Genocide is defined in the 1948 genocide convention (PDF) and refers to acts committed to destroy a national, ethical, racial or religious group by:
- killing members of the group
- causing serious bodily or mental harm to members of the group
- deliberately inflicting on the group conditions of life calculated to bring about its physical destruction in whole or in part
- imposing measures intended to prevent births within the group, or
- forcibly transferring children of the group to another group.
Each state has its own process for acknowledging genocide.
The UK Government says its position on acknowledging genocide: “has always been that determinations of genocide should be made by competent courts, rather than by governments or non-judicial bodies [such as parliament].”
The UK Government recognises only the four actions mentioned above as constituting genocide, in addition to that against the Yazidis.

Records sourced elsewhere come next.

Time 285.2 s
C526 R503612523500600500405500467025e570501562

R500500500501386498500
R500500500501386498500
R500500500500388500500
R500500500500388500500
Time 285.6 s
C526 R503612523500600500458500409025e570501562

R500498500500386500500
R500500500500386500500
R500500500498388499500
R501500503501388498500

The Government has stressed its approach does not limit it from taking action against perpetrators and from condemning human rights abuses and other violations.

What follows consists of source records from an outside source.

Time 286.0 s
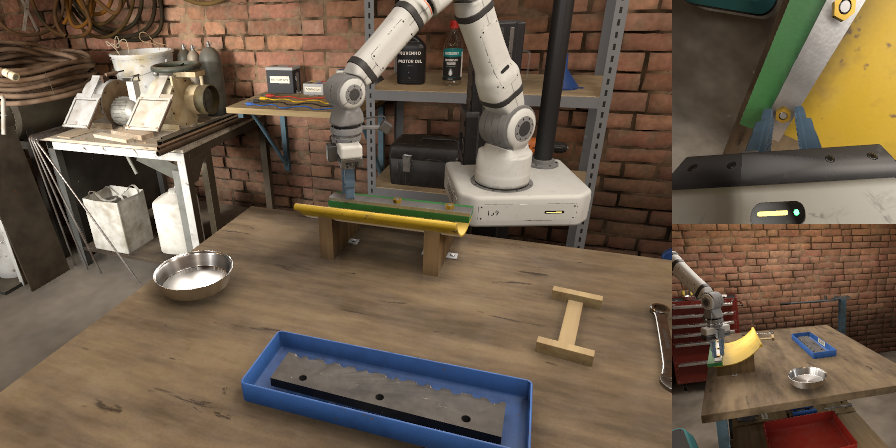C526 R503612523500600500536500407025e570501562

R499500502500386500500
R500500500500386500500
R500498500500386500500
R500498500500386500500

The House of Commons has resolved that several other actions constitute genocide, including:
The House has also considered the treatment of Armenians in the Ottoman Empire in 1915 to 1916 in a debate in 2015.
The role of courts in UK Government decisions to acknowledge genocide
For the UK Government, ‘competent courts’ include international courts, such as the International Criminal Court and the International Court of Justice, and national criminal courts that meet international standards of due process.
In the 2015 Commons debate on the treatment of the Armenians, Foreign and Commonwealth Office Minister David Lidington also stressed the 1948 UN Convention on Genocide does not apply retrospectively. The Holocaust predated the Convention but is recognised because it is considered to be a “direct catalyst” for the Convention (PDF).
In 2013, during a debate on the actions against the Iraqi Kurds, Foreign Office Minister Alistair Burt told the Commons that international court rulings “often plays an important part” in whether the UK recognises an act as genocide. He did not elaborate on what other factors might be considered.
The Government has faced pressure to amend its approach from both the Lords and Commons, in addition to the Foreign Affairs Committee.
Among the criticisms raised are that states accused of genocide may be one of forty countries that are not members of the International Criminal Court (meaning they are not subject to its jurisdiction), that a referral to the court for non-member states could be blocked by a veto of a UN Security Council member, and that the opportunity to recognise genocides when they are ongoing is missed.
Before the Government’s decision in August 2023, two regional German courts, in 2021 and 2022, had ruled IS had committed genocide. Some MPs called for the Government to recognise a genocide following the rulings.
The Government defends its position as one which ensures genocide determinations “are above politics, above lobbying, and above individual political or national interest” and means its references to genocide are “harder to dismiss by those responsible for genocidal acts.”